The release of MCs occurs preferentially due to cellular senescence, when membrane lysis occurs naturally, rather than continuous excretion (Zi et al. 2018). Lysis may also occur during the application of chemicals for the treatment or control of cyanobacteria, especially algaecides (Chorus & Bartran 1999). After cyanobacteria lysis, the intracellular contents are dissolved into water, making them available to organisms (Schmidt et al. 2013) and accumulating in the aquatic systems (Pereira et al. 2018). Dissolved MCs are more difficult and costly to remove in conventional water treatment plants (Van Apeldoorn et al. 2007) since extra treatment steps must be incorporated into the treatment train (Hamilton et al. 2013). In addition, to minimize risks, frequent analysis of MCs and cyanobacteria cell density is required, further increasing the costs and time consumed. Frequently, by the time analysis confirms the presence of toxins, the finished water has already been delivered to consumers.
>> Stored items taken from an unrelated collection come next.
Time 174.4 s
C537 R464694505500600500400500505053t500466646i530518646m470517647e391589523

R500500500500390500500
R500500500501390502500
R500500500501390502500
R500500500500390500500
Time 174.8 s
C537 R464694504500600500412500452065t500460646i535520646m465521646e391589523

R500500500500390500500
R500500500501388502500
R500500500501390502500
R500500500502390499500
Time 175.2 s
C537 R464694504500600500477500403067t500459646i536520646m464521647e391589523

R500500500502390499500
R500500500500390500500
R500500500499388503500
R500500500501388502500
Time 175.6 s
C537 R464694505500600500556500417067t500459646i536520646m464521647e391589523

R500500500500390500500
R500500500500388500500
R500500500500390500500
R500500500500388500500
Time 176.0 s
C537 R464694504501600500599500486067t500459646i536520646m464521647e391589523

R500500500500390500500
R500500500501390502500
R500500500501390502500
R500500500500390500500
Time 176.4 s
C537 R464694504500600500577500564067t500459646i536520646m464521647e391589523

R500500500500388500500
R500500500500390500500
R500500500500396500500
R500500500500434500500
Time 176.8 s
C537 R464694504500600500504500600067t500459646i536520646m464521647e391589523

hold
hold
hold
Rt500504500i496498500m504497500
In order to overcome the high costs and time required for cell count and cyanotoxin analysis, some attempts to develop predictive methods were carried out to evaluate how environmental variables are connected to the growth of toxic cyanobacteria and toxin production (Bortoli et al. 2014). Harris & Graham (2017) observed that pigments, iron and dissolved oxygen presented a high correlation with MCs concentration. Marion et al. (2012) developed a multivariate logistic regression model using real-time measurements of phycocyanin in vivo and Secchi depth to evaluate the risks of MCs concentration exceeding 4 μg L−1 in waters of a recreation pond. The final model reached high statistical significance as well as a good calibration, proving to be effective in identifying the risks involved with bathing. McQuaid et al. (2011) used in vivo analyses of phycocyanin in an attempt to evaluate the abundance of cyanobacteria and the associated MCs concentration in water sources. The results of this study demonstrated that there is a potential for the prediction of cyanobacteria biovolume and the concentration of MCs using phycocyanin probes.
Phycocyanin is a water-soluble and strongly fluorescent compound, making it viable to detect it with portable instruments such as probes (McQuaid et al. 2011). Probes based on phycocyanin fluorescence are applied for the rapid assessment of cyanobacteria in drinking water sources (Bastien et al. 2011; McQuaid et al. 2011), offering an alternative to monitoring cyanobacteria and hence cyanotoxins. However, most probes still have limitations when transforming pigment concentration signals into other cyanobacterial parameters, such as biomass and cell densities, and only perform accurately within very limited concentration ranges (Glibert et al. 2018). In this sense, the development of an efficient model that precisely correlates pigment concentration and cyanotoxins would be beneficial to the water industry.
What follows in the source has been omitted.